The Jet Collection#

Warning

Not all examples on this page have been updated to r22 and ServiceX 3. Examples that have not been updated will be marked using a similar warning. These examples will be updated soon.

We’ll start with the Jet collection, one of the most commonly used collections in ATLAS. Below we’ll look at:

  • Getting jet kinematic properties like \(p_T\) and \(\eta\).

  • Getting the constituents that went into building the jet.

  • Getting the attributes associated with the jet.

The data model used in ATLAS’ xAOD is defined by the C++ objects. func_adl translates the python requests into C++ - so it needs to know about this data model. The func_adl_servicex_xaodr22 package contains that information. For example, when we access a jet’s \(p_T\) with j.pt(), the func_adl system accesses meta-data in the func_adl_servicex_xaodr22 to understand how to make the call, and that its return type is double. With few exceptions, that is how one accesses all methods on the xAOD objects.

The first thing to do is import what we need in our environment.
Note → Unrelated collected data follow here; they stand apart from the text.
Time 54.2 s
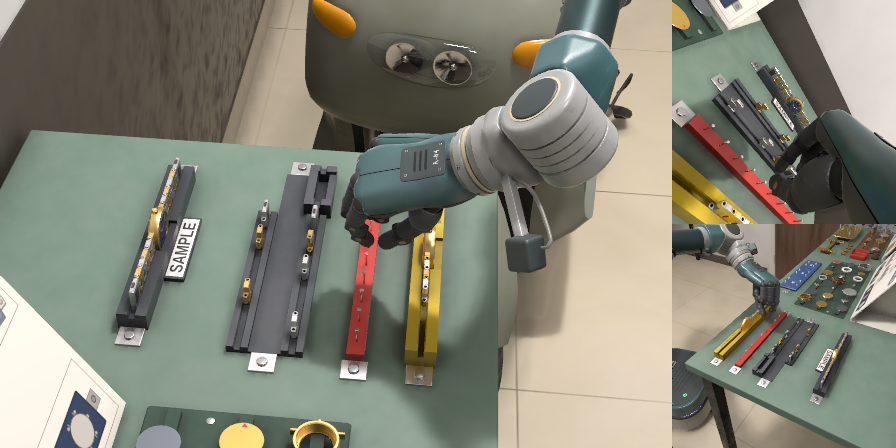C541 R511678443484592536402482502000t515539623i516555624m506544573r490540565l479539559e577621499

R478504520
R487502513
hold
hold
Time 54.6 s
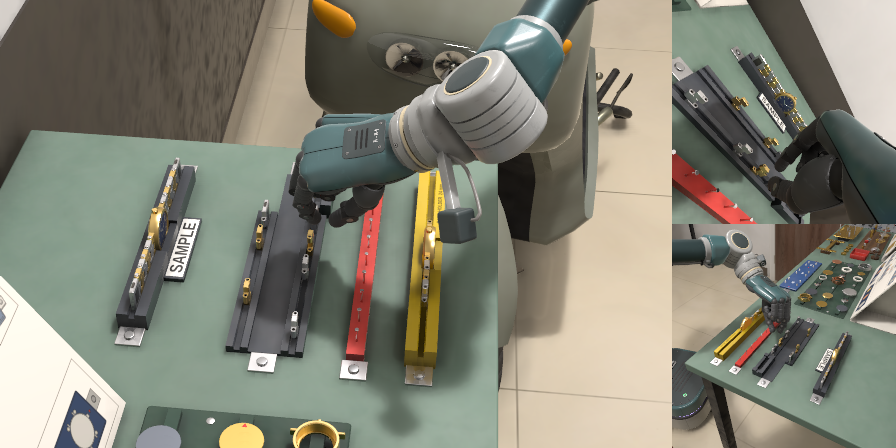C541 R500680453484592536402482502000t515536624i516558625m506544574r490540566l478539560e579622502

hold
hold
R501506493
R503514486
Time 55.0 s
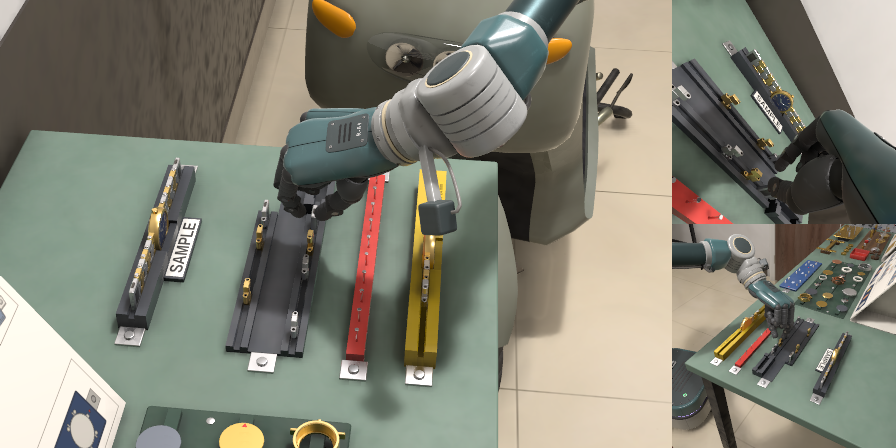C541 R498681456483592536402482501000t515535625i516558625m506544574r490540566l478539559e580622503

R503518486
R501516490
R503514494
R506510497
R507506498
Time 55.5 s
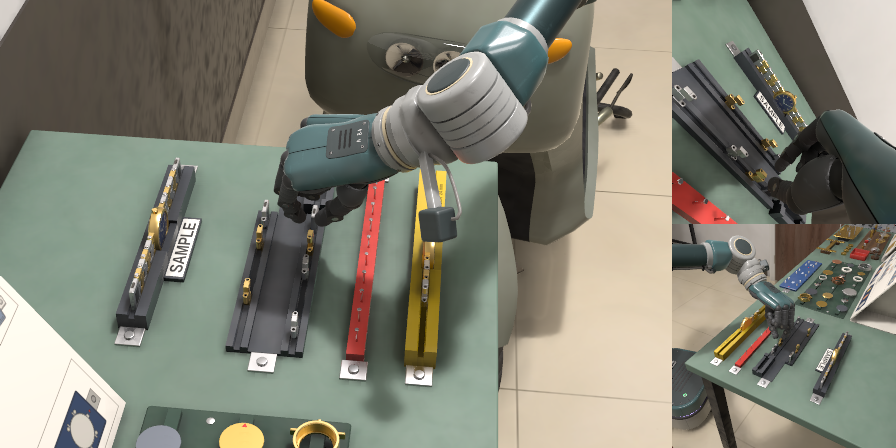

This will be the case at the top of every chapter, but we show it for completness.

  • Function from config file that returns dataset dictionary

  • Various utilities for plotting and array manipulation

  • Some helpers for accessing attributes below (cpp_float, cpp_vfloat)

from config import get_data
from config import sx_f
from func_adl_servicex_xaodr22 import FuncADLQueryPHYSLITE, cpp_float, cpp_vfloat

import matplotlib.pyplot as plt
import awkward as ak

To show how to use func_adl with xaod on the jet collection we will get \( p_{T} \) data above 30GeV. To do this we must build the query using func_adl and pass it to the get_dataset function. To do this we utilize func_adl Where() function and then select the resulting data using Select() where we also scale the data to GeV. We also select \( \eta \) and emf data for later in the tutorial.
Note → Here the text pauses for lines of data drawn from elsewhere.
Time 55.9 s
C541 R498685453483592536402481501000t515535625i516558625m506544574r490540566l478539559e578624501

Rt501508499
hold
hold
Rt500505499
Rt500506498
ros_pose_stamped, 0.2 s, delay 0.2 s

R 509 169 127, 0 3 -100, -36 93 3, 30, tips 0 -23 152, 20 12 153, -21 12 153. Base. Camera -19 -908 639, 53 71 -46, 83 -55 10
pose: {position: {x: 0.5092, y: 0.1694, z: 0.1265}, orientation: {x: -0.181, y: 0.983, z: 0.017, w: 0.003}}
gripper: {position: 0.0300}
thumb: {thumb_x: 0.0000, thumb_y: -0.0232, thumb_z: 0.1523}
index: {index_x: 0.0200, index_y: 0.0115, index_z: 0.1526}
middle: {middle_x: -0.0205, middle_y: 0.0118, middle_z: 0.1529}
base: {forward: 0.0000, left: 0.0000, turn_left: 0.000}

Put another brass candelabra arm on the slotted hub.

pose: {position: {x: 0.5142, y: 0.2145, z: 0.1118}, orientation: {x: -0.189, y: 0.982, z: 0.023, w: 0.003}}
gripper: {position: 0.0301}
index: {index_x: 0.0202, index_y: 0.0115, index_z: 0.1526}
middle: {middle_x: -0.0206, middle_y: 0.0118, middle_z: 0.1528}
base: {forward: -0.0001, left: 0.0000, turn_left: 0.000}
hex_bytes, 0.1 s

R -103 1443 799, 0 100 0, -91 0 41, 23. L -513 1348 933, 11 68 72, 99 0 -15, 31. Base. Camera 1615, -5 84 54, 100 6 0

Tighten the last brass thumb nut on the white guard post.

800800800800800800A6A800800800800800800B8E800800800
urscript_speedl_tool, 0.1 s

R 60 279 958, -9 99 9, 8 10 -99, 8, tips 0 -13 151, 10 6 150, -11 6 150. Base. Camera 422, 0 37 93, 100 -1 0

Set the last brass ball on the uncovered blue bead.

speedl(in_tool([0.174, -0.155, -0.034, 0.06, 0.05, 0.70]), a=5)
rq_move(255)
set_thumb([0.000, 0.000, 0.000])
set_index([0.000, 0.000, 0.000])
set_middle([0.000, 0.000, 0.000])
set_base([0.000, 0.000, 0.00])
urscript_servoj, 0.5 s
query = FuncADLQueryPHYSLITE()
jets_per_event = (query
                    .Select(lambda e: e.Jets())
                    .Select(lambda jets: {
                            'pt': jets.Where(lambda j: (j.pt() / 1000 > 30)).Select(lambda j: j.pt() / 1000),
                            'eta': jets.Select(lambda j: j.eta()),
                            'phi': jets.Select(lambda j: j.phi()),
                        })
                 )

jet_data = get_data(jets_per_event,sx_f)

After getting the list of files that make up the dataset we need to loop over each file appending all the data into one array. To do this we get the data from each file in an Awkward array using uproot, then flatten it and append it to our data array. This data array can then be used to plot the results.
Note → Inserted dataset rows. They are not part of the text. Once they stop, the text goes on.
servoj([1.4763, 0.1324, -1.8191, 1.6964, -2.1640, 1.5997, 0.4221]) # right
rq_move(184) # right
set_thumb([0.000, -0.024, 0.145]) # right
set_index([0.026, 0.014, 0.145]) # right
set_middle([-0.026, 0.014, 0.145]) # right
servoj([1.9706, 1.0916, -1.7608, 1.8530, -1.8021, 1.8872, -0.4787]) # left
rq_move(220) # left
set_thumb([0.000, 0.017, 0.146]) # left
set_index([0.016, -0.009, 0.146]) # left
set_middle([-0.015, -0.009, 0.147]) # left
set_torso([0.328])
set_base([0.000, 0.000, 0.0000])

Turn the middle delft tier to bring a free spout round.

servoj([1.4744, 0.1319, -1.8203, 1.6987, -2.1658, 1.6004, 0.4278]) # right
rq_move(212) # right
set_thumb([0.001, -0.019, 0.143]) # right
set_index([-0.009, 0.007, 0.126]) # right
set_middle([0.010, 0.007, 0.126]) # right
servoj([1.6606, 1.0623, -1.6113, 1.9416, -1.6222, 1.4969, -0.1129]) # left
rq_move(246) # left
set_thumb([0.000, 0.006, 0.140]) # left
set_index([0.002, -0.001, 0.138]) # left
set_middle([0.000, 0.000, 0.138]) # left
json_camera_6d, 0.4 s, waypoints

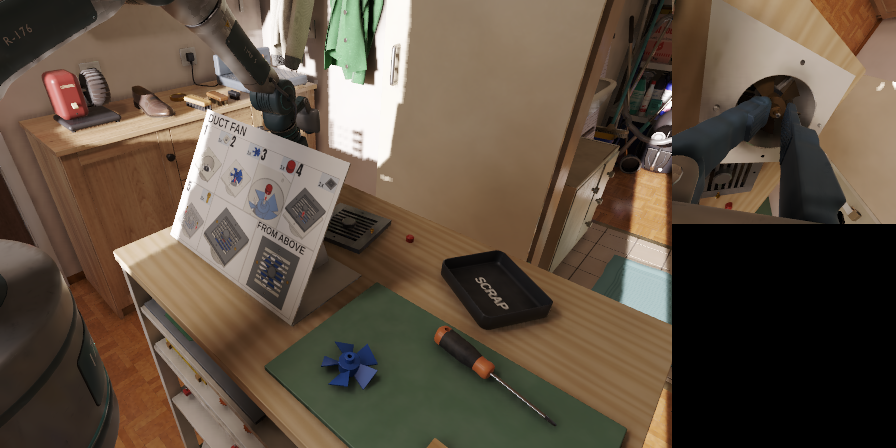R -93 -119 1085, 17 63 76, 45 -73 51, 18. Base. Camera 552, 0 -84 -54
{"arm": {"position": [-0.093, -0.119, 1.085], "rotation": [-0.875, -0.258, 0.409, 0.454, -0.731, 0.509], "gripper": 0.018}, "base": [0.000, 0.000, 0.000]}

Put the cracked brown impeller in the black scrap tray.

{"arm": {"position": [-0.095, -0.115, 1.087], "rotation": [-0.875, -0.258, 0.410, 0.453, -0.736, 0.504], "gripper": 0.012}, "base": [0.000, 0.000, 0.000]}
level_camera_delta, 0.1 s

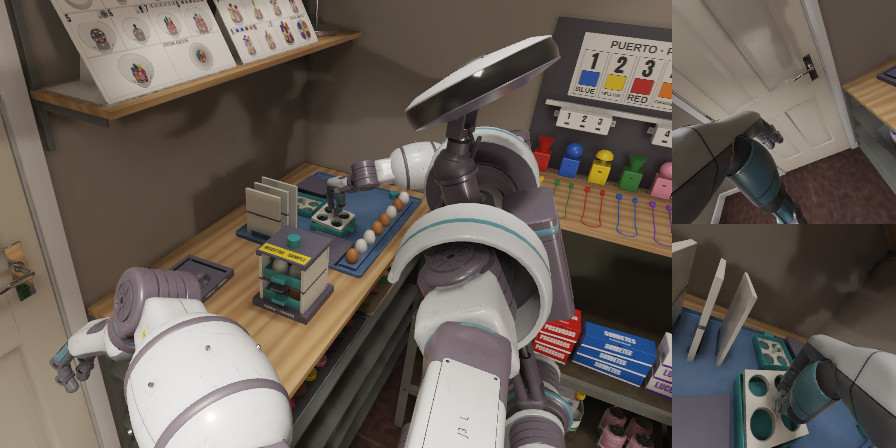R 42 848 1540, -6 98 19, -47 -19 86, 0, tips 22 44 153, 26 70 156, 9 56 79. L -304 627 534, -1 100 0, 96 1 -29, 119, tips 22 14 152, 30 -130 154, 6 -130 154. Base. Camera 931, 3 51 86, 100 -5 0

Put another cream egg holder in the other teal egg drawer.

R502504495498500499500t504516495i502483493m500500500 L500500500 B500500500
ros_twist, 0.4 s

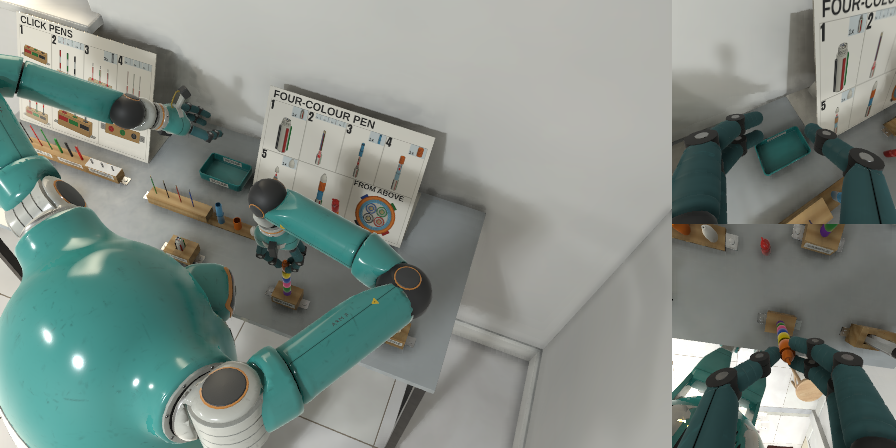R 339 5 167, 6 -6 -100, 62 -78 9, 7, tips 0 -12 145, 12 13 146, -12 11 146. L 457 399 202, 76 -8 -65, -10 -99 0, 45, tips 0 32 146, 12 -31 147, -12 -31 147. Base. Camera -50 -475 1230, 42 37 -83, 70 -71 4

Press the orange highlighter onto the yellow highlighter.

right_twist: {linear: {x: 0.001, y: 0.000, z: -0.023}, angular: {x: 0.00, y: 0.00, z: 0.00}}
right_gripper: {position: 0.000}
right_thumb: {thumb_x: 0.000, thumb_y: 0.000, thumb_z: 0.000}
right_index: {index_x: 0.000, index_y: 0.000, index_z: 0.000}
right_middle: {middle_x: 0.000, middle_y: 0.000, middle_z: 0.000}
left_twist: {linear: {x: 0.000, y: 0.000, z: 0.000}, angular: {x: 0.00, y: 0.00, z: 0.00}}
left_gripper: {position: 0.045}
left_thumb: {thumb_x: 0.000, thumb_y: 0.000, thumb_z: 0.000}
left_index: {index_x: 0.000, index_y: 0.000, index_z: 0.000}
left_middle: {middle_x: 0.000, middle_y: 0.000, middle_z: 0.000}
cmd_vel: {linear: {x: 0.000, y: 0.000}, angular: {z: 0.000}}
plt.hist(ak.flatten(jet_data.pt), bins=100, range=(0, 100))
plt.xlabel('Jet $p_T$ [GeV]')
plt.ylabel('Number of jets')
_ = plt.title('Jet $p_T$ distribution')
../_images/3dbe23cd1765a362bd3d37f408858c00ac5278f8d1365e6868237a34dfb47b3b.png

Jet Constituents#

Warning

This example has not been updated to r22 and ServiceX 3 yet.

Jets are composed of TopoClusters in ATLAS, and unfortunately, they are often skimmed away. They are not present, for example, in DAOD_PHYS, which is the skim being used here for most examples. To demonstrate their use we’ll pull from a R21 EXOT15 skim that contains them. Since each jet has an array of topo clusters, and we are just interested in all the TopoClusters, we use two SelectMany calls to flatten both arrays.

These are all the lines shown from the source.